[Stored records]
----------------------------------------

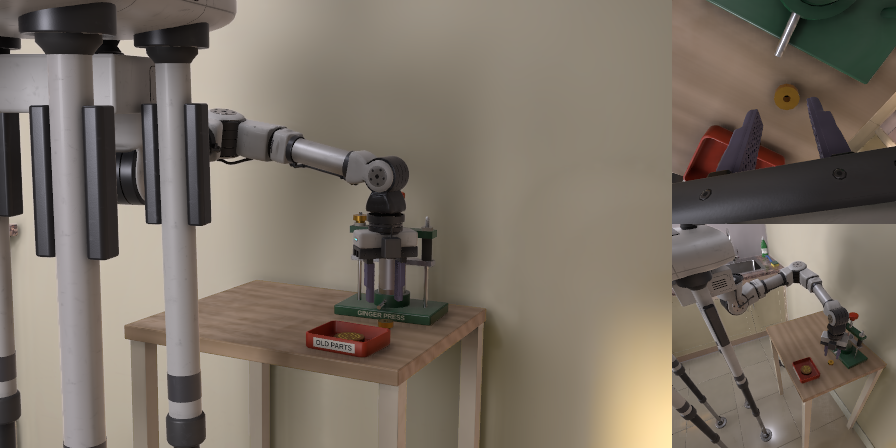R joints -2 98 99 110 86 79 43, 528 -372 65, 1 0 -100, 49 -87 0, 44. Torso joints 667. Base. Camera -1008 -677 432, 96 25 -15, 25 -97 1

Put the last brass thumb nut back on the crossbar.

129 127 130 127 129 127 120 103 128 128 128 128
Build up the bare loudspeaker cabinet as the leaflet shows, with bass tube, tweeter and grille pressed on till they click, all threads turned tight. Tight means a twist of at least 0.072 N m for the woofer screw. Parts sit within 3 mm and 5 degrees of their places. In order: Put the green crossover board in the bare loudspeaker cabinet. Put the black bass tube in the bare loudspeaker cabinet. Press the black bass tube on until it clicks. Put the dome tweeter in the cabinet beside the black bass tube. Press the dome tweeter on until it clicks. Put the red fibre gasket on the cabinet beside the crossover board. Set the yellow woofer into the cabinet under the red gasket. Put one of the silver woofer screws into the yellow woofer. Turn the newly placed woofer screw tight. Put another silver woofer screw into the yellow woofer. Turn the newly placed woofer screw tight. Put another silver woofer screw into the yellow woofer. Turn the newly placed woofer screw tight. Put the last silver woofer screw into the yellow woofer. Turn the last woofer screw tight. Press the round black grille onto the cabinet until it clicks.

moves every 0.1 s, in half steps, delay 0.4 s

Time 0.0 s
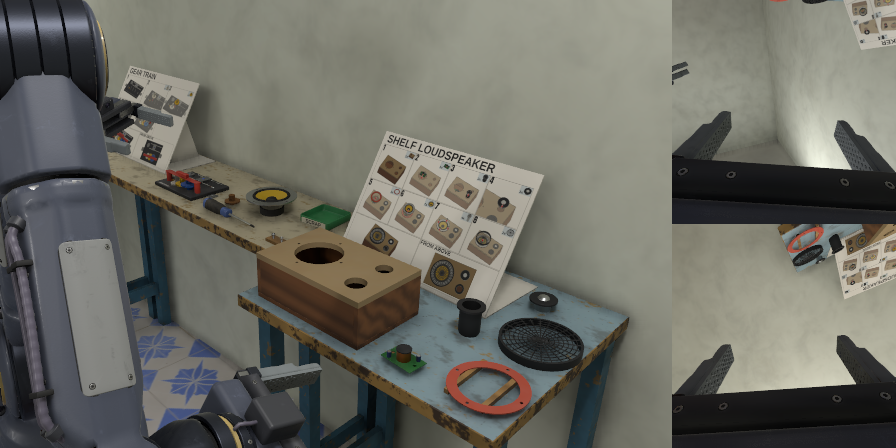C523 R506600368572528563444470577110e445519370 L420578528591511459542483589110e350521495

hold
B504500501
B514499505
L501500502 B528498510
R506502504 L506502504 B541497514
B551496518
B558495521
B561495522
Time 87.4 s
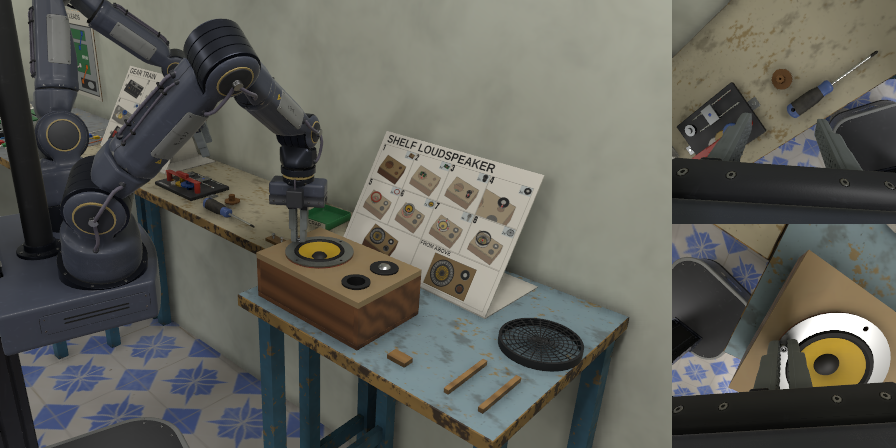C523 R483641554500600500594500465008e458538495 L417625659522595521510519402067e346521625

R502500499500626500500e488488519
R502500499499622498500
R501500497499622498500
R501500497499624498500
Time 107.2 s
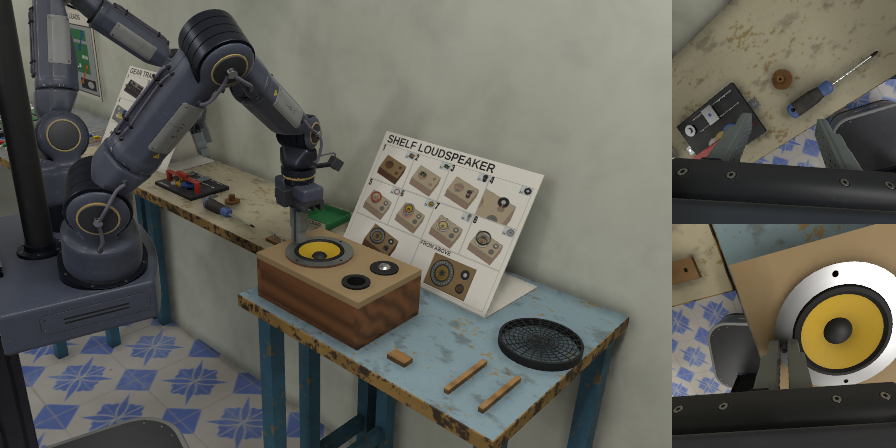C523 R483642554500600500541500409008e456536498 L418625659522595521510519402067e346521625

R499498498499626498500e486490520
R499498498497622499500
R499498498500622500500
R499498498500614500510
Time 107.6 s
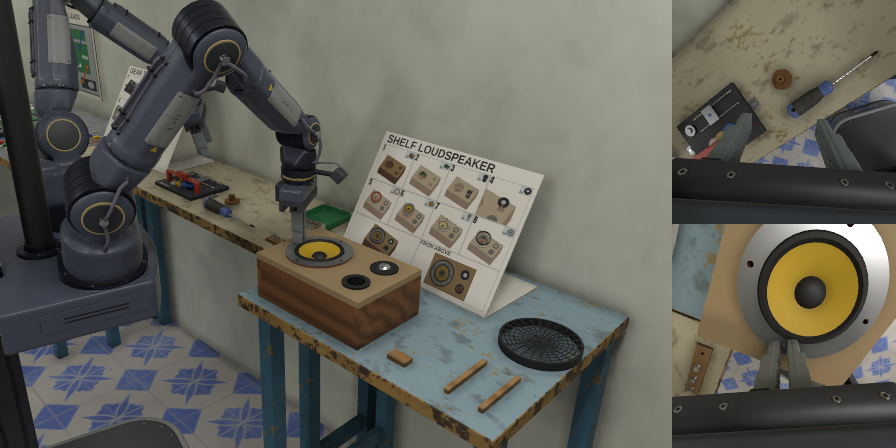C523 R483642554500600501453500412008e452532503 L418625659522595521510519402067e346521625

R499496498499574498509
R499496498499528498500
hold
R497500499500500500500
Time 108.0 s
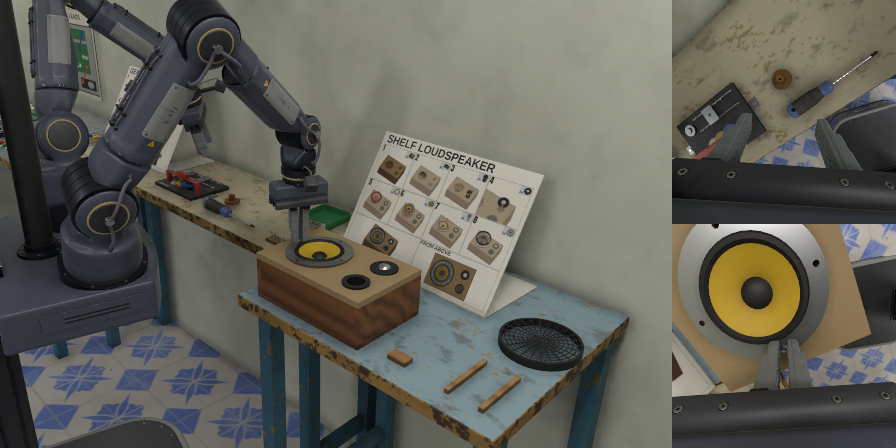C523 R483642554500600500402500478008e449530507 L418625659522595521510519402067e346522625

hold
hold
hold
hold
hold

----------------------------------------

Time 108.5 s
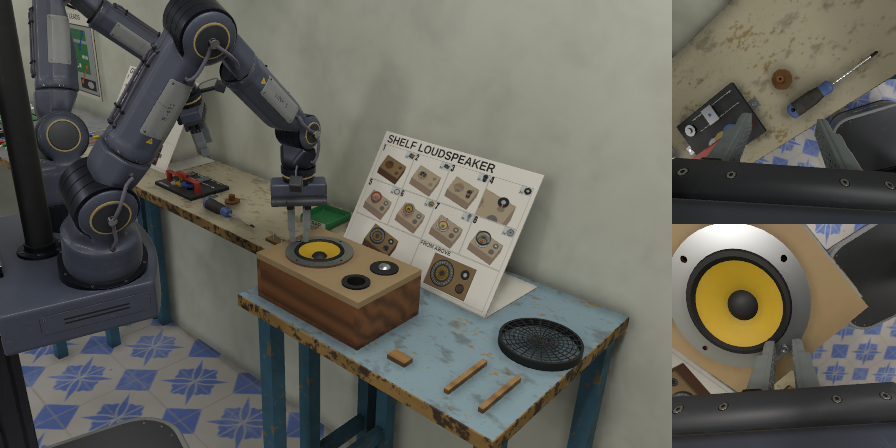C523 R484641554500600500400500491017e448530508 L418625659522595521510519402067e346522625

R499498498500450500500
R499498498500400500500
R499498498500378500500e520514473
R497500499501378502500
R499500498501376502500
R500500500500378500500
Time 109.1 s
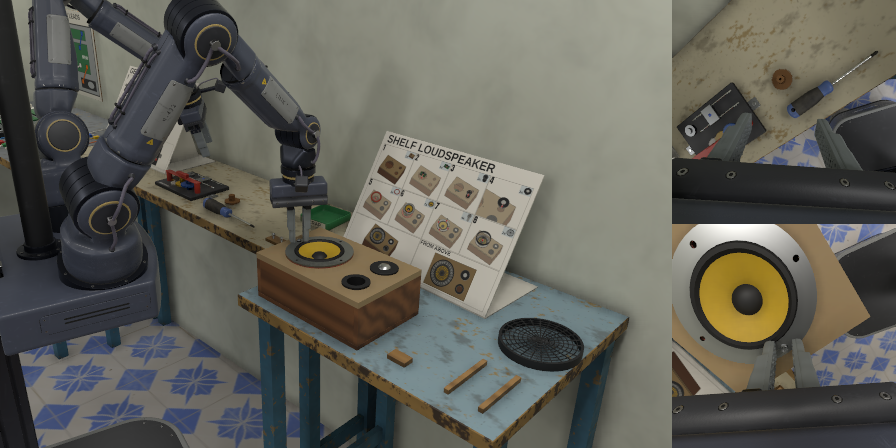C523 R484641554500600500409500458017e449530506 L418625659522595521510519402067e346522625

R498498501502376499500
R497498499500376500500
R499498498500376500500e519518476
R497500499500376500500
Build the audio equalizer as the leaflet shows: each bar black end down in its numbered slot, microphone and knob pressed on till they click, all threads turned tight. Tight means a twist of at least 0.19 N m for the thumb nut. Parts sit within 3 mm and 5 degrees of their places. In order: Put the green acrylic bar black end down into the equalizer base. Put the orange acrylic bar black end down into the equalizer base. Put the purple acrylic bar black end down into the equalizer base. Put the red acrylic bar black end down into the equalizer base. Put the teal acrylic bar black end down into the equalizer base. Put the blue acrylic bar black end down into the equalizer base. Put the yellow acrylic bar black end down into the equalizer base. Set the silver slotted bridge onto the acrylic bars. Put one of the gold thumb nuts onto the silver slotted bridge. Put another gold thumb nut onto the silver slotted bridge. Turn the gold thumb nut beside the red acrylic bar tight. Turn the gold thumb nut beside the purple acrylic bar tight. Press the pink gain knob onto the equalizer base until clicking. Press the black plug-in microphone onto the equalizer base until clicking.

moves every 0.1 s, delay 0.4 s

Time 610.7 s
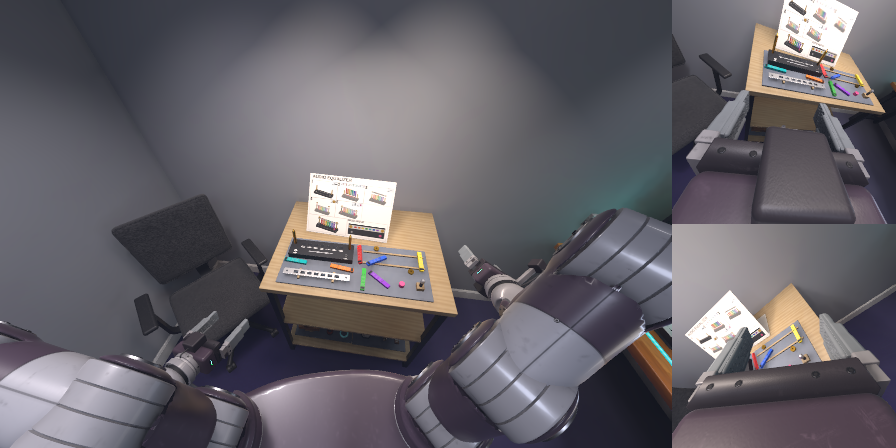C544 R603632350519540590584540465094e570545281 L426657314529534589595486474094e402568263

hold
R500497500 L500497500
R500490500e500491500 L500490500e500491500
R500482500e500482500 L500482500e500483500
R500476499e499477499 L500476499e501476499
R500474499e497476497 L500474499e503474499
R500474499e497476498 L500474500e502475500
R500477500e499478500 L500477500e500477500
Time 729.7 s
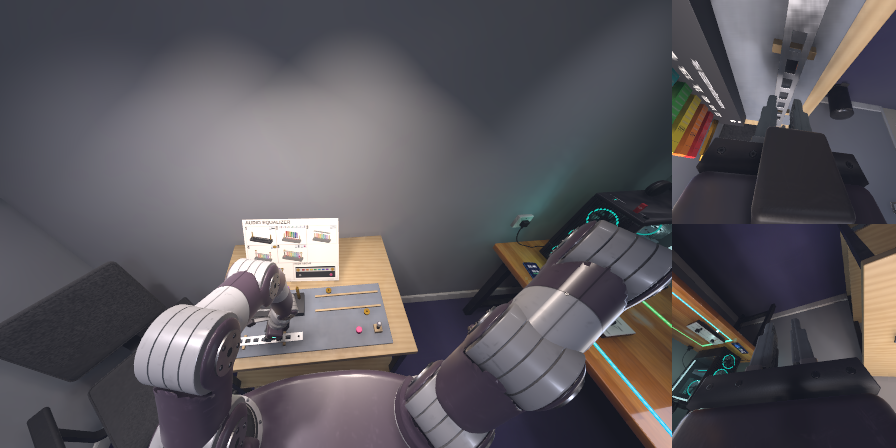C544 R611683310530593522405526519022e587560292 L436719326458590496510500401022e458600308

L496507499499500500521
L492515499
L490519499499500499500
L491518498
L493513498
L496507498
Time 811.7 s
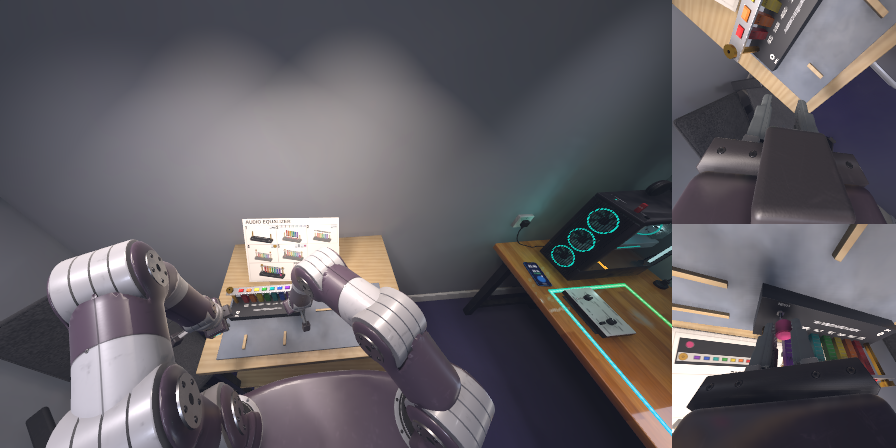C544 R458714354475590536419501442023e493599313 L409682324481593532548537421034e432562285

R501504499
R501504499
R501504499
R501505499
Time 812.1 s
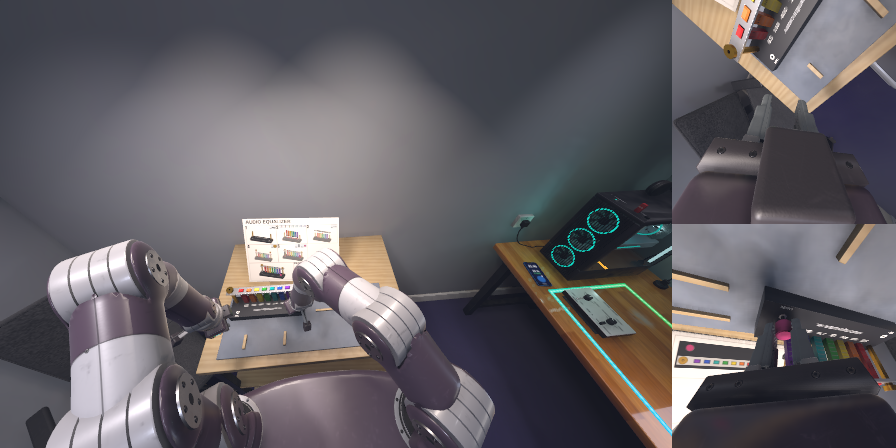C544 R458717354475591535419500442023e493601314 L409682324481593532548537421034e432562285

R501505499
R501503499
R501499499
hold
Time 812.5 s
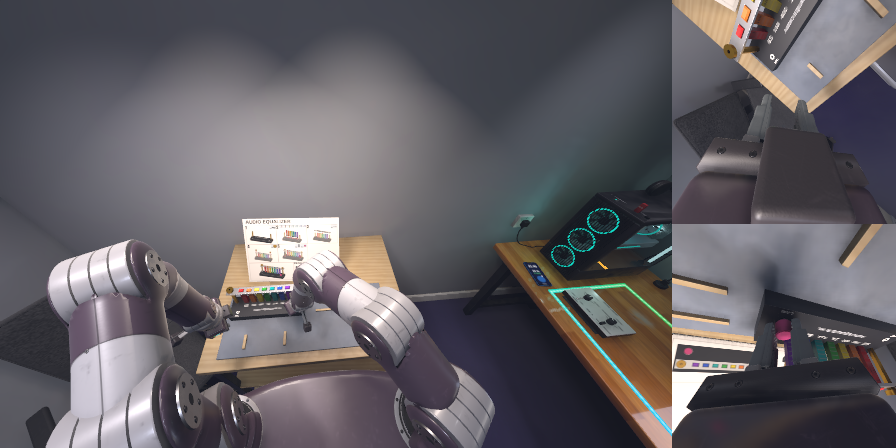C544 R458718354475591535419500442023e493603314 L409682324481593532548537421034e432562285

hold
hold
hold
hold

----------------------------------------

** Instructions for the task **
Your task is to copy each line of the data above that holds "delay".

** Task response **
moves every 0.1 s, in half steps, delay 0.4 s
moves every 0.1 s, delay 0.4 s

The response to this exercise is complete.